In terms of quality of life, Christina depends on social income and her daughters for financial support. She believed that if she would have stayed in her home country, she could have been able to invest in some income generating project instead of relying on her daughters. The quality of financial life is not very good (Turpin & Lwama, 2010), social life is also of poor quality, but in my view her physical life is quite standard.The fact that Christina would like to be more physically active is very surprising.

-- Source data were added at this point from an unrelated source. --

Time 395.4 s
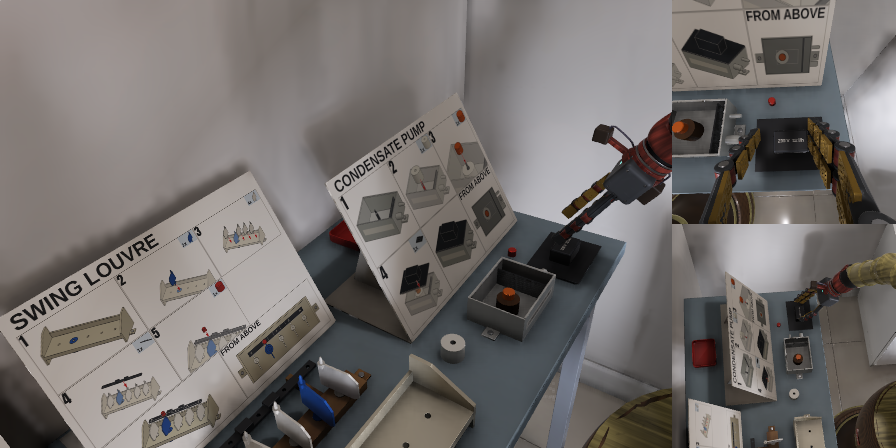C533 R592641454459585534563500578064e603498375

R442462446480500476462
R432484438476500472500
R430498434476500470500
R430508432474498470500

Her other bodily functions are doing well, for instance: She can feed; she takes part in preparation of meals probably by suggesting what groceries to buy, she does not need any special diet and cooks.

Excretory functions are perfect; she has normal bowel functions and is capable of controlling the same. She has regular sleeping patterns. Usually, for a person her age, some of these activities would be a problem. She cooks breakfast and other meals implying that she can still comprehend the dangers of a fire and hold safety measures. Most elderly people especially those with mental health issues are advised to keep off dangerous things such as fires, but Christina is able to cook while observing all the safety measures.

I also thought that older people sleep early and wake up late, but this is not the case for Christina. I was dealing with a very senior citizen and all through the talk, I was able to maintain my patience, repeat and explain the questions severally. Open mindedness is another quality that I also realized I have. Being an elderly person and not a native of the United States, Christina was bound to tell me things, which would seem strange to me. For example, the fact that she still cooks for her daughter’s family is quite strange. This means that she can still maintain all the safety measures, which is a rare case with elderly persons.

In fact, I was in disbelief when I heard this from her. The interview was quite beneficial to me since I got the opportunity to learn organizational skills from this experience with Christina. Christina seems to be an exceptionally organized person especially at her age. Being a good listener is part of what I gained as a good interviewer. In some instances, the client said things, which could only be deciphered by being a good listener.